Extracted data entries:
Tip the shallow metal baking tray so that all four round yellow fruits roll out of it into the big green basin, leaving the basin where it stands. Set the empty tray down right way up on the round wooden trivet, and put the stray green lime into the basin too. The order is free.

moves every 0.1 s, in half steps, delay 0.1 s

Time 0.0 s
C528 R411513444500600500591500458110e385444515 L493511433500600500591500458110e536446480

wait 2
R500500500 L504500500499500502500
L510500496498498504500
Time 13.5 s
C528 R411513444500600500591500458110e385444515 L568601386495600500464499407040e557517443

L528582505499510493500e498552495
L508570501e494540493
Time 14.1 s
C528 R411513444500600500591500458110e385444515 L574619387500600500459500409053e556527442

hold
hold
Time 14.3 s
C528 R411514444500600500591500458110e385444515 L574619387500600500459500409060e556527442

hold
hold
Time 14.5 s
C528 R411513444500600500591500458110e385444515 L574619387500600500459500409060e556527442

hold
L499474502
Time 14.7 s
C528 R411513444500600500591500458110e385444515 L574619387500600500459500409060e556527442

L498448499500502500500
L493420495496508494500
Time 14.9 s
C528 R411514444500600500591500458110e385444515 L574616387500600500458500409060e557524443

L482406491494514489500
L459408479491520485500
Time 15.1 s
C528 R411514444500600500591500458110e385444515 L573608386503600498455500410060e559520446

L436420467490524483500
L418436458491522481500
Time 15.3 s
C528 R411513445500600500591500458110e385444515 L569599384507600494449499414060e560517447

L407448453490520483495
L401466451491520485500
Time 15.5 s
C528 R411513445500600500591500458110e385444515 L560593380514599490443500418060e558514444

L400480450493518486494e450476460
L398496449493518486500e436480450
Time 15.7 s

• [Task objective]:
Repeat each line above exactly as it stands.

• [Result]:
Tip the shallow metal baking tray so that all four round yellow fruits roll out of it into the big green basin, leaving the basin where it stands. Set the empty tray down right way up on the round wooden trivet, and put the stray green lime into the basin too. The order is free.

moves every 0.1 s, in half steps, delay 0.1 s

Time 0.0 s
C528 R411513444500600500591500458110e385444515 L493511433500600500591500458110e536446480

wait 2
R500500500 L504500500499500502500
L510500496498498504500
Time 13.5 s
C528 R411513444500600500591500458110e385444515 L568601386495600500464499407040e557517443

L528582505499510493500e498552495
L508570501e494540493
Time 14.1 s
C528 R411513444500600500591500458110e385444515 L574619387500600500459500409053e556527442

hold
hold
Time 14.3 s
C528 R411514444500600500591500458110e385444515 L574619387500600500459500409060e556527442

hold
hold
Time 14.5 s
C528 R411513444500600500591500458110e385444515 L574619387500600500459500409060e556527442

hold
L499474502
Time 14.7 s
C528 R411513444500600500591500458110e385444515 L574619387500600500459500409060e556527442

L498448499500502500500
L493420495496508494500
Time 14.9 s
C528 R411514444500600500591500458110e385444515 L574616387500600500458500409060e557524443

L482406491494514489500
L459408479491520485500
Time 15.1 s
C528 R411514444500600500591500458110e385444515 L573608386503600498455500410060e559520446

L436420467490524483500
L418436458491522481500
Time 15.3 s
C528 R411513445500600500591500458110e385444515 L569599384507600494449499414060e560517447

L407448453490520483495
L401466451491520485500
Time 15.5 s
C528 R411513445500600500591500458110e385444515 L560593380514599490443500418060e558514444

L400480450493518486494e450476460
L398496449493518486500e436480450
Time 15.7 s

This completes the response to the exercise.